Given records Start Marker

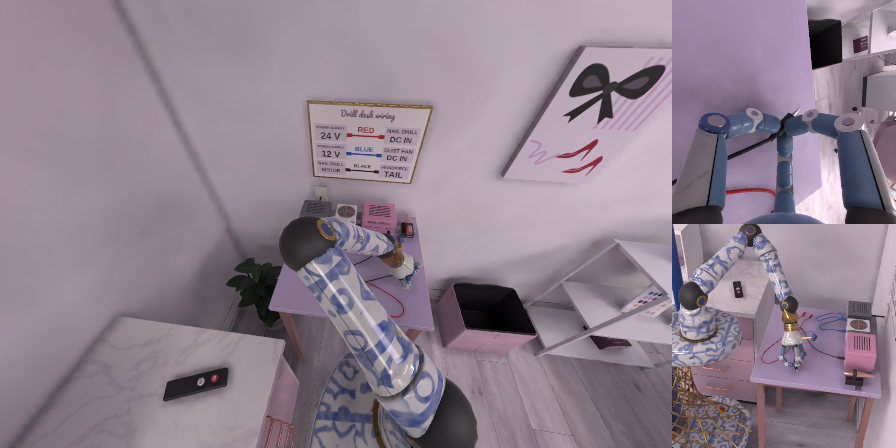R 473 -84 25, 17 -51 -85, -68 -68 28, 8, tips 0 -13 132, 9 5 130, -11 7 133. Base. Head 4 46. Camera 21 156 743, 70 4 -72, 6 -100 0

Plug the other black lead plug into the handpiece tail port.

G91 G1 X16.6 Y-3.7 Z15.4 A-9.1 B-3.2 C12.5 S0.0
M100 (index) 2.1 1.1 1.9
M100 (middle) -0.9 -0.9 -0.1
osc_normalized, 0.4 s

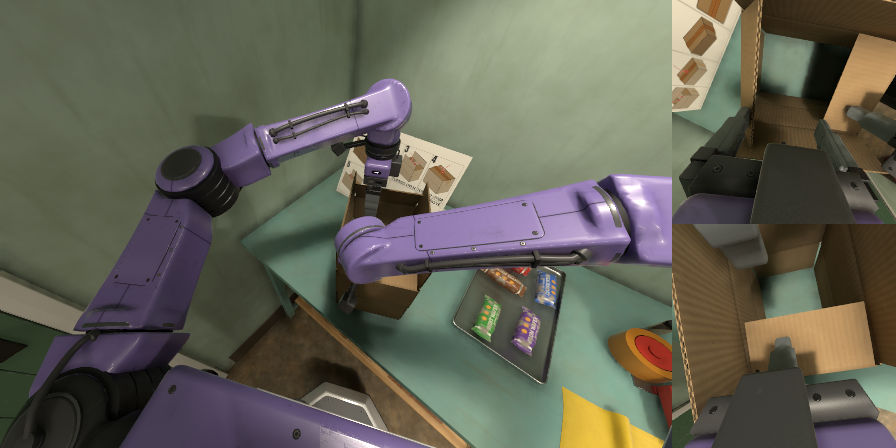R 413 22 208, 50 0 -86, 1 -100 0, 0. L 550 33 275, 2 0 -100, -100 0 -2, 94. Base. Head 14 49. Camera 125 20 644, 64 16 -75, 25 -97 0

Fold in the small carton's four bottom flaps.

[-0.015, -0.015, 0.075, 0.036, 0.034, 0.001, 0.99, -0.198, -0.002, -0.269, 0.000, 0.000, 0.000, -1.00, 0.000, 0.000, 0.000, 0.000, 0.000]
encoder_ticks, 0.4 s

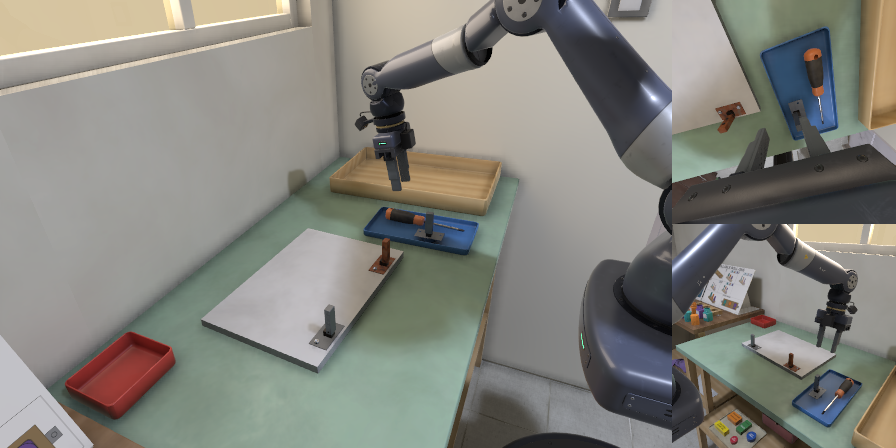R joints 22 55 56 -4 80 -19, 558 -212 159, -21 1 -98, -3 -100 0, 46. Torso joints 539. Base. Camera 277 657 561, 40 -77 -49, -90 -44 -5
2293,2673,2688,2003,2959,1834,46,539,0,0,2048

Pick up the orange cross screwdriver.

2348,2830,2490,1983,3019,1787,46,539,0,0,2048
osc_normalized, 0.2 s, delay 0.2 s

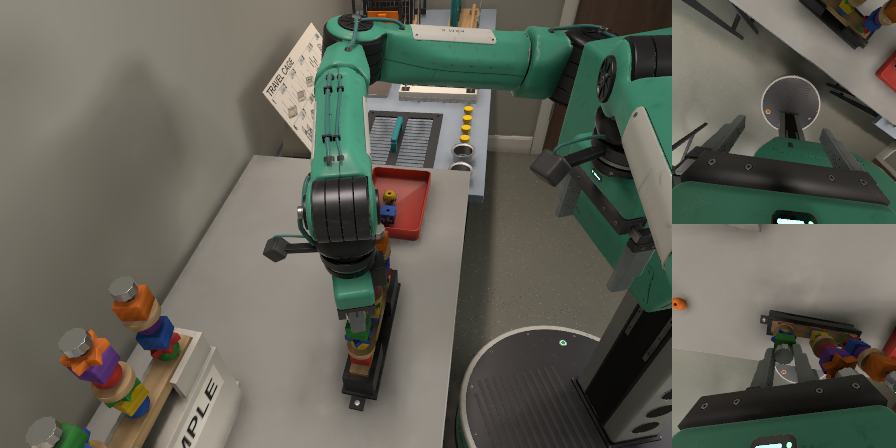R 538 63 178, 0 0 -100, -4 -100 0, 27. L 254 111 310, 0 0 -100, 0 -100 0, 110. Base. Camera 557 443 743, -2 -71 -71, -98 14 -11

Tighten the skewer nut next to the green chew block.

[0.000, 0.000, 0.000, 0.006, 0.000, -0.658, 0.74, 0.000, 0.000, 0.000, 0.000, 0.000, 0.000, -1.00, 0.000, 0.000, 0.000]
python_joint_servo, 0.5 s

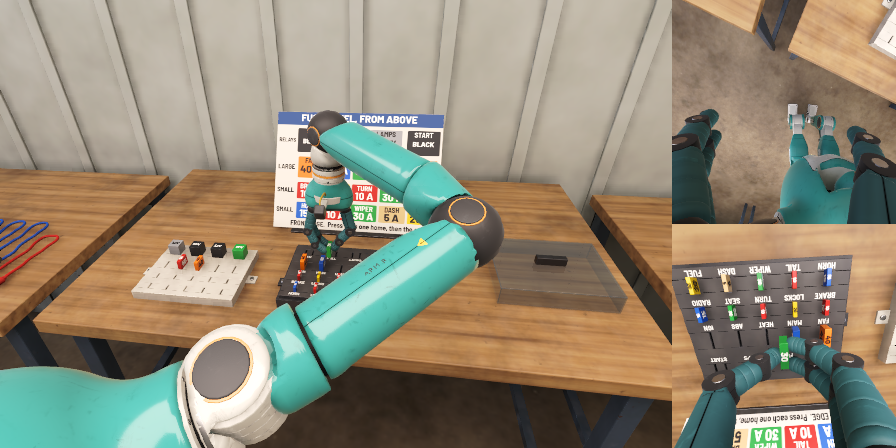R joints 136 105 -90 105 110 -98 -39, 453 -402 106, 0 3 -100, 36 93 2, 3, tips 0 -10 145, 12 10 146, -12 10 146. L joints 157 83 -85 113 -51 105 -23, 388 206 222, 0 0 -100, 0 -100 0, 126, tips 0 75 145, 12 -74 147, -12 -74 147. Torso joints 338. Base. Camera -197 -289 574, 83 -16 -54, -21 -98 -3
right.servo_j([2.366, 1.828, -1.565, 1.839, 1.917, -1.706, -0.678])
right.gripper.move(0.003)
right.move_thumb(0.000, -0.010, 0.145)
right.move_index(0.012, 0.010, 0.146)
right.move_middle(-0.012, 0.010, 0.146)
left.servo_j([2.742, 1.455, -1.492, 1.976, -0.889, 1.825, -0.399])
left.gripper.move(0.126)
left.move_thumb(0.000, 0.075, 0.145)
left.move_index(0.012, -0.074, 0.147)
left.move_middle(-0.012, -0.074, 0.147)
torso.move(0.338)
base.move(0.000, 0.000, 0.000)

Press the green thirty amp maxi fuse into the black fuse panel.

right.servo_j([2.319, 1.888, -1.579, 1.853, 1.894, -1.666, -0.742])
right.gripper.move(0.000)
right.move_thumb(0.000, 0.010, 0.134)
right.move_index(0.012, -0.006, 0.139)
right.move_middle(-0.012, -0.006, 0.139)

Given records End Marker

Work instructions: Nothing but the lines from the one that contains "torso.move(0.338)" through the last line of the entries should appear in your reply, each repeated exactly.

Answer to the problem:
torso.move(0.338)
base.move(0.000, 0.000, 0.000)

Press the green thirty amp maxi fuse into the black fuse panel.

right.servo_j([2.319, 1.888, -1.579, 1.853, 1.894, -1.666, -0.742])
right.gripper.move(0.000)
right.move_thumb(0.000, 0.010, 0.134)
right.move_index(0.012, -0.006, 0.139)
right.move_middle(-0.012, -0.006, 0.139)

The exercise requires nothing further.